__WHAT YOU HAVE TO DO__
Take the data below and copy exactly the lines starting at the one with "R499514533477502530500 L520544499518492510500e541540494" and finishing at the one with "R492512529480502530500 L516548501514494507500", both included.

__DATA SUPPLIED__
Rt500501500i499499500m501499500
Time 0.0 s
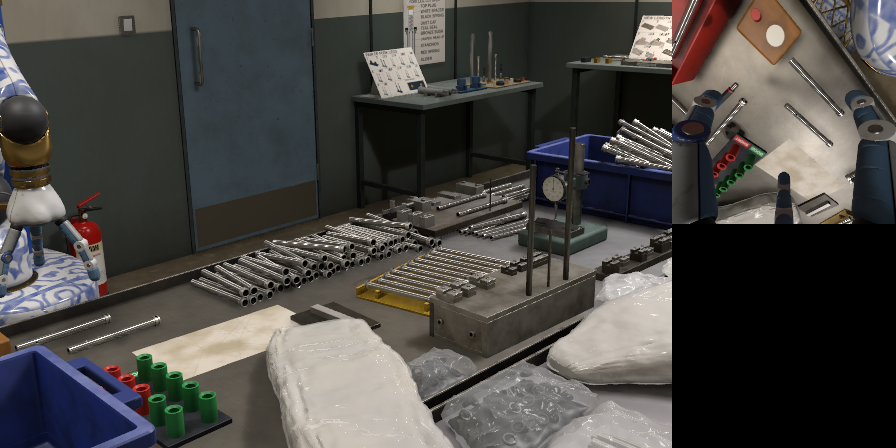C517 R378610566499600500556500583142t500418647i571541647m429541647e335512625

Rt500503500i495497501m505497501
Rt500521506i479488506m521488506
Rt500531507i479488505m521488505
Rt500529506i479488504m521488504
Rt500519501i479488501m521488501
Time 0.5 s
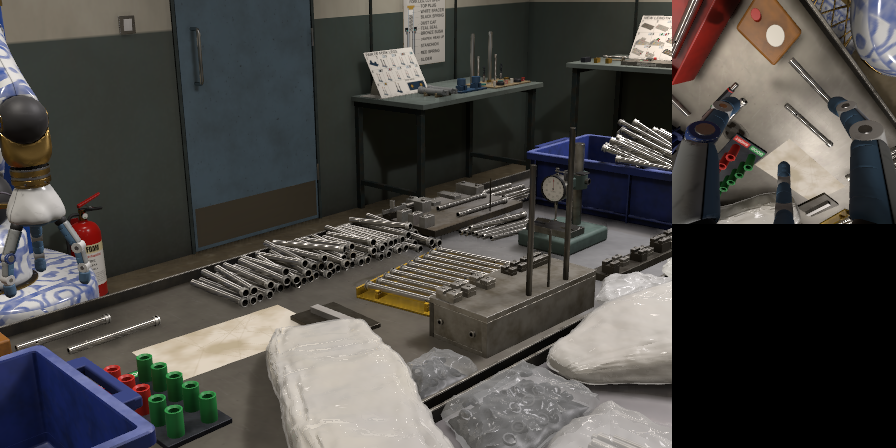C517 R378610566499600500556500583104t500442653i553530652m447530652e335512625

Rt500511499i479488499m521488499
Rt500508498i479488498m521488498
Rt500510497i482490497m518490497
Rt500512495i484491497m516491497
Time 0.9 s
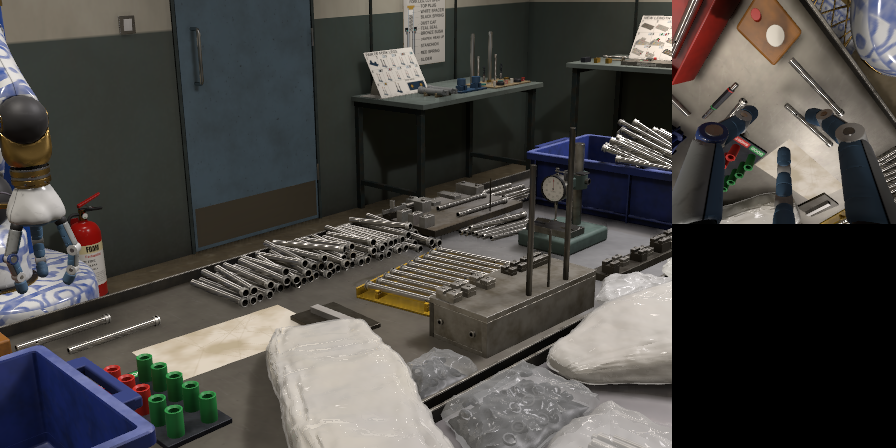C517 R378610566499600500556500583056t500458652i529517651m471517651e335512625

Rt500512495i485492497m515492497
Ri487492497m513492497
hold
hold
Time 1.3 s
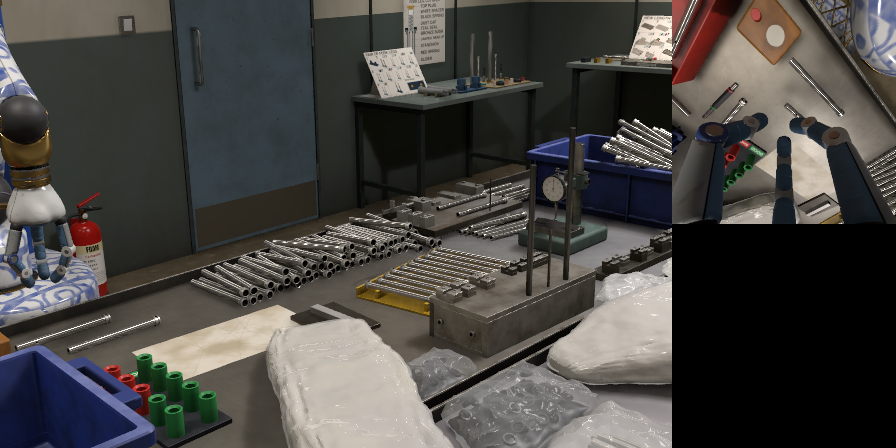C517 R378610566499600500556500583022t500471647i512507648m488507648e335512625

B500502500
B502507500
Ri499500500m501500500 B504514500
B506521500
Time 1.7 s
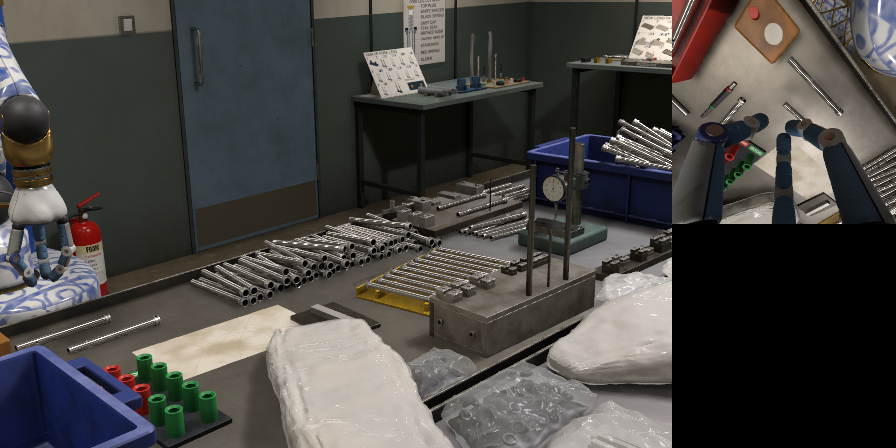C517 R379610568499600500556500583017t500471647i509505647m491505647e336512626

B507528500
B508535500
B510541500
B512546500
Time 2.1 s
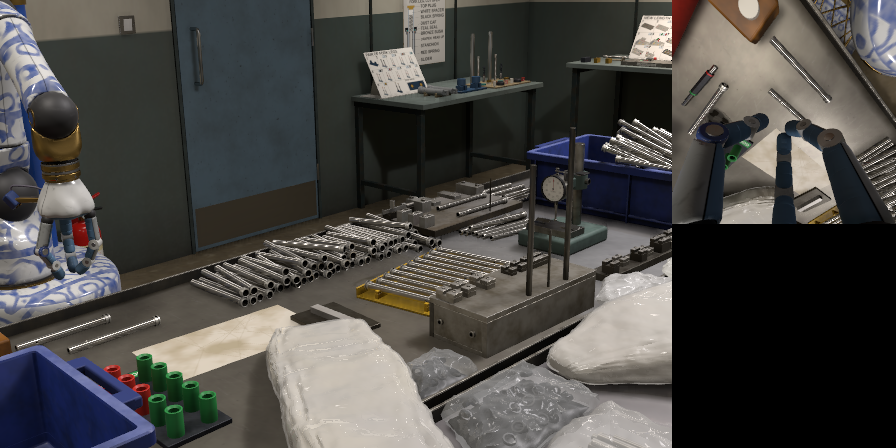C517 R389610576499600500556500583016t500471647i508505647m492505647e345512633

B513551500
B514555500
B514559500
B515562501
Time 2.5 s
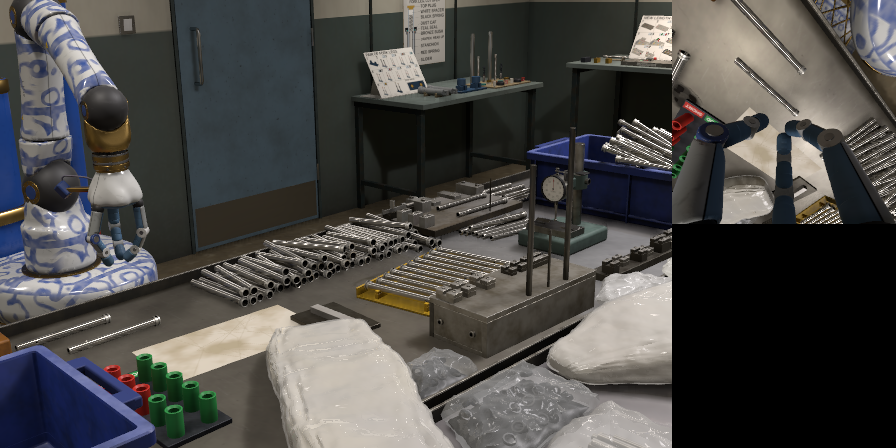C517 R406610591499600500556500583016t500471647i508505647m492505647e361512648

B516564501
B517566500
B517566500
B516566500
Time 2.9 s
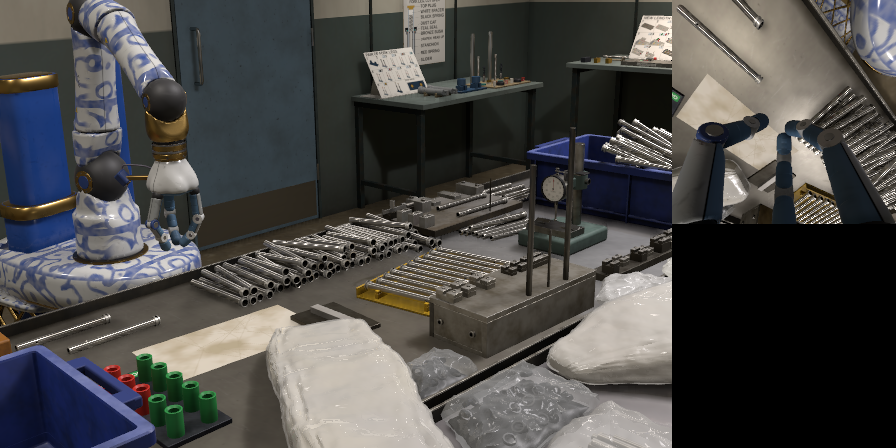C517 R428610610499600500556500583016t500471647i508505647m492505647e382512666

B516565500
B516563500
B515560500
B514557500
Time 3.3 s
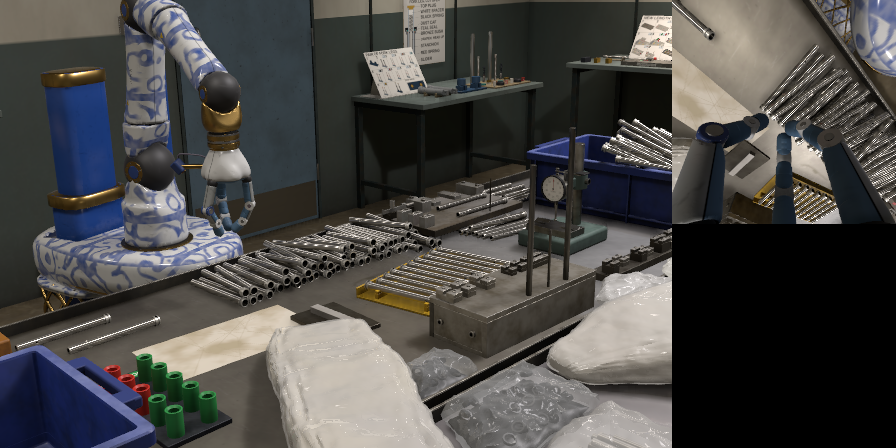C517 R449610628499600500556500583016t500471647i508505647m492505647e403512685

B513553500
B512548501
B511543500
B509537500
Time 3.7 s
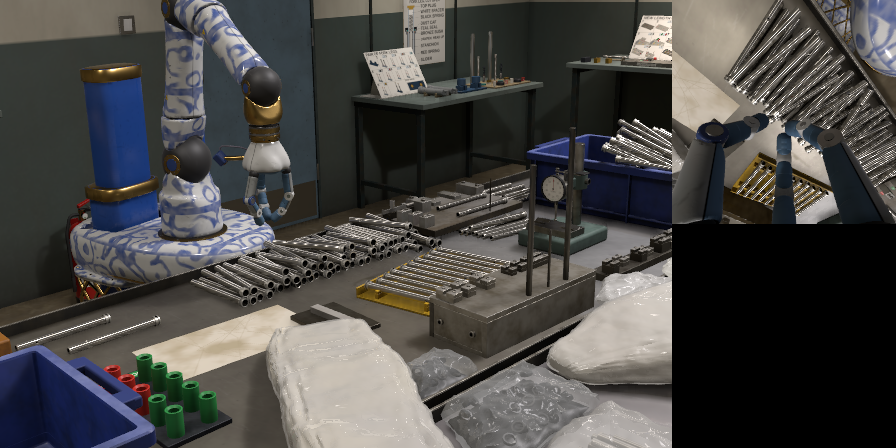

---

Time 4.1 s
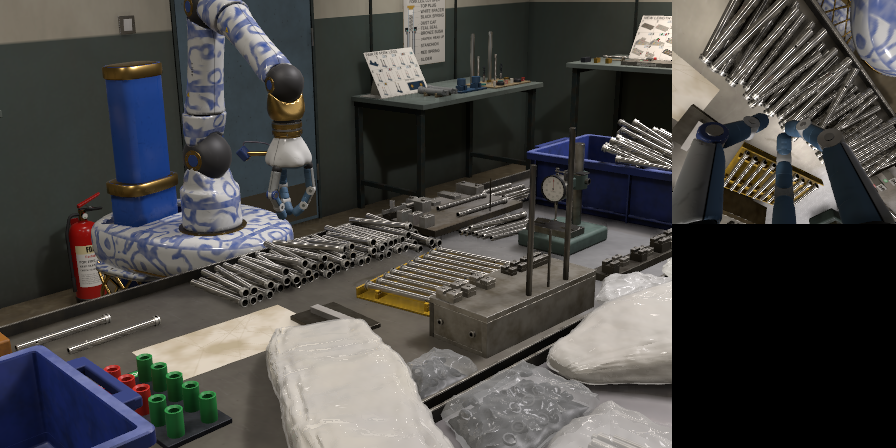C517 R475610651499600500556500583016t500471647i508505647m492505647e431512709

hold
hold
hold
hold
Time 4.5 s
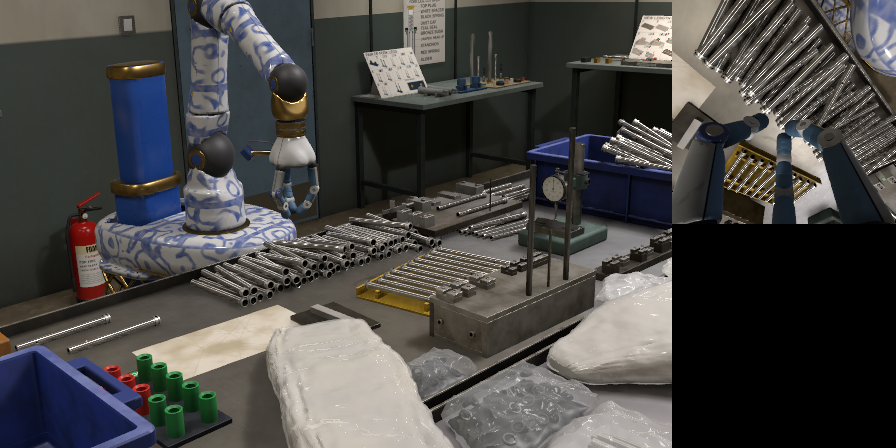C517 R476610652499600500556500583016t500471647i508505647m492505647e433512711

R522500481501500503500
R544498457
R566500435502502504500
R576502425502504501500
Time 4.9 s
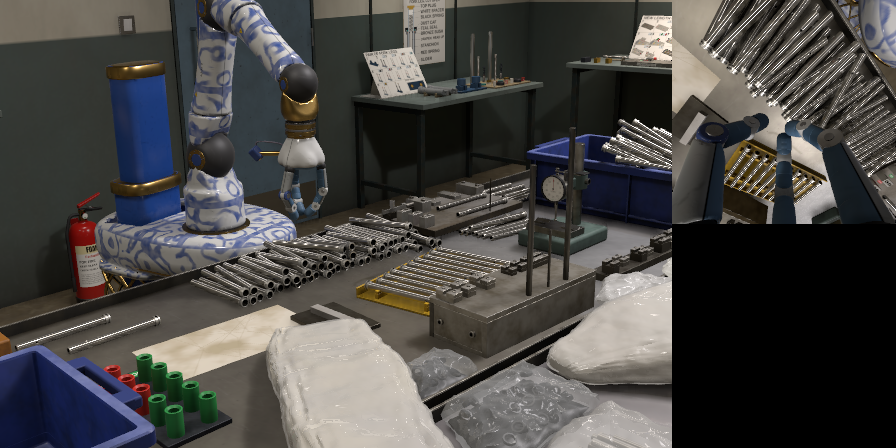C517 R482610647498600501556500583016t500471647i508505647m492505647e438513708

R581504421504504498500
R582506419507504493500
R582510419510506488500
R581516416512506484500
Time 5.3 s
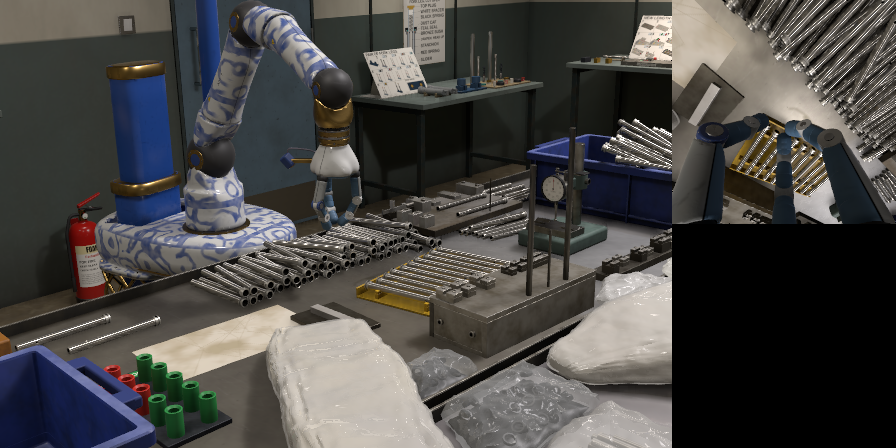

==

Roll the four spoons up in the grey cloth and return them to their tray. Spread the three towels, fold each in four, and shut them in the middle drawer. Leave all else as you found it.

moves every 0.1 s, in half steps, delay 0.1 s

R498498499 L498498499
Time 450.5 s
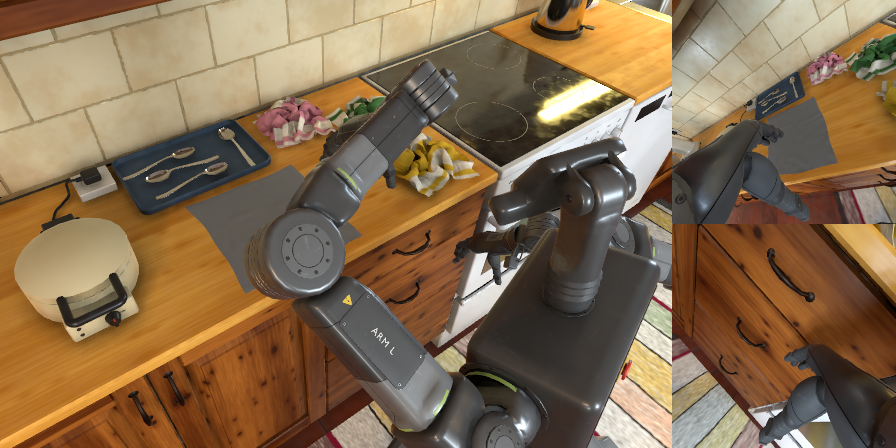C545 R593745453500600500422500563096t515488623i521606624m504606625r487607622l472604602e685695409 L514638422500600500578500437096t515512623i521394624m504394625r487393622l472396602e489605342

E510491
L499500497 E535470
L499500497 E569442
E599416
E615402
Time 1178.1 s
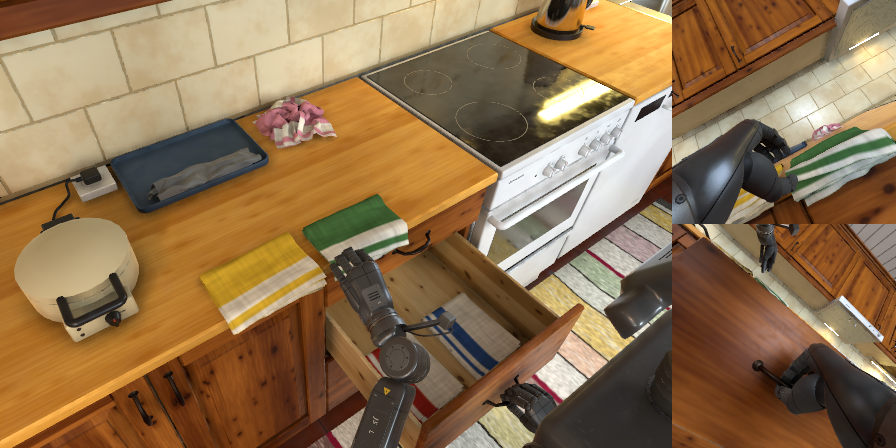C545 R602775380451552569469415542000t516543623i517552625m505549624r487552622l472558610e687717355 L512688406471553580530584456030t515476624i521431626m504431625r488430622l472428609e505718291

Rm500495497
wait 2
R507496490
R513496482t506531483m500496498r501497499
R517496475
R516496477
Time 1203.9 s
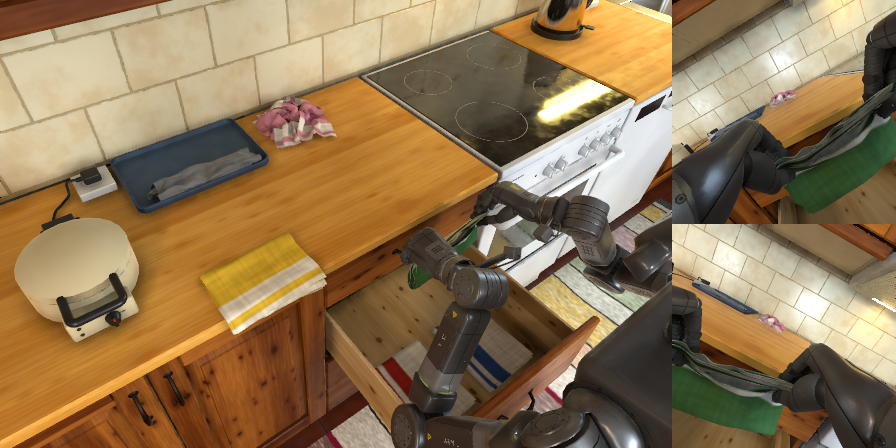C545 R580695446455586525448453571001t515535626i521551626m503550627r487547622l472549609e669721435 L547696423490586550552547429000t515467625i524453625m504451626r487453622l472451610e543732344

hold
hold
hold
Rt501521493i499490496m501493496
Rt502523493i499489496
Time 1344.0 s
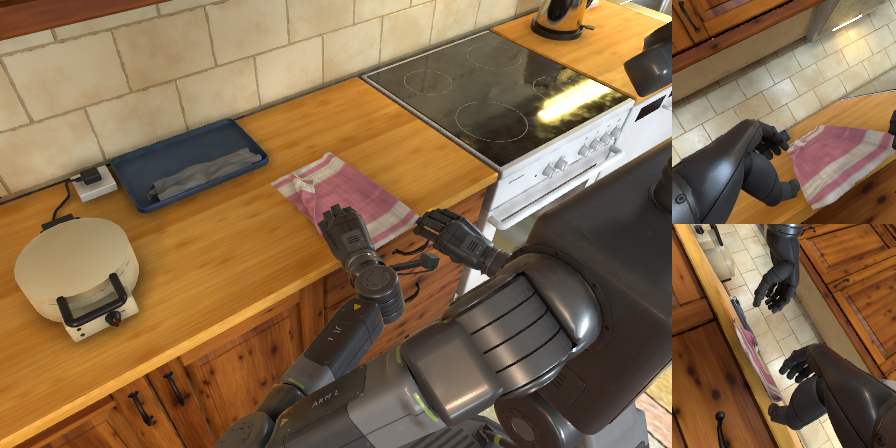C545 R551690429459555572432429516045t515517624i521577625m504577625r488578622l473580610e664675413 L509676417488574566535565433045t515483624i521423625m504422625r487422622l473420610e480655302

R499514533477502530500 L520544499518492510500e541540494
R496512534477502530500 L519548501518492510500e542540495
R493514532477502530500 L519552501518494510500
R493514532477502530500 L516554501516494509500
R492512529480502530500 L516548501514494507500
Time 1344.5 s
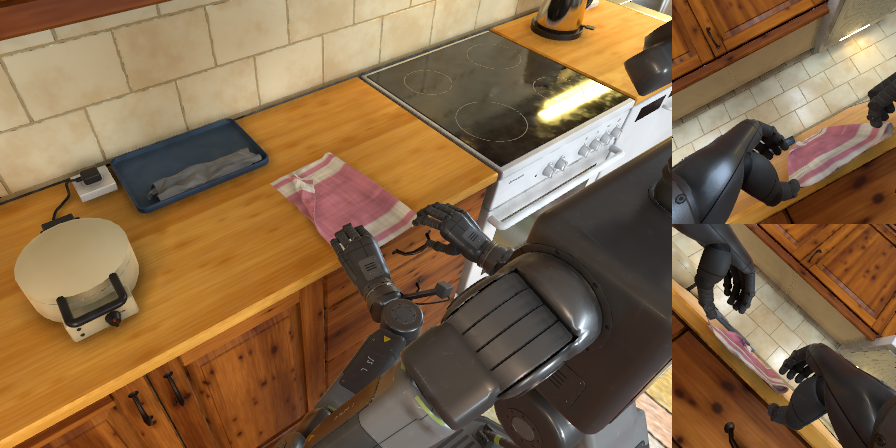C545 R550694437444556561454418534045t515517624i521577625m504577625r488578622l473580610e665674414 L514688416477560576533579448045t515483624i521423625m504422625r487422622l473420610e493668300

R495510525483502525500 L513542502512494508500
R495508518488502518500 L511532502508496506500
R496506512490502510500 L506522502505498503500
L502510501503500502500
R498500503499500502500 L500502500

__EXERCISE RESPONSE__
R499514533477502530500 L520544499518492510500e541540494
R496512534477502530500 L519548501518492510500e542540495
R493514532477502530500 L519552501518494510500
R493514532477502530500 L516554501516494509500
R492512529480502530500 L516548501514494507500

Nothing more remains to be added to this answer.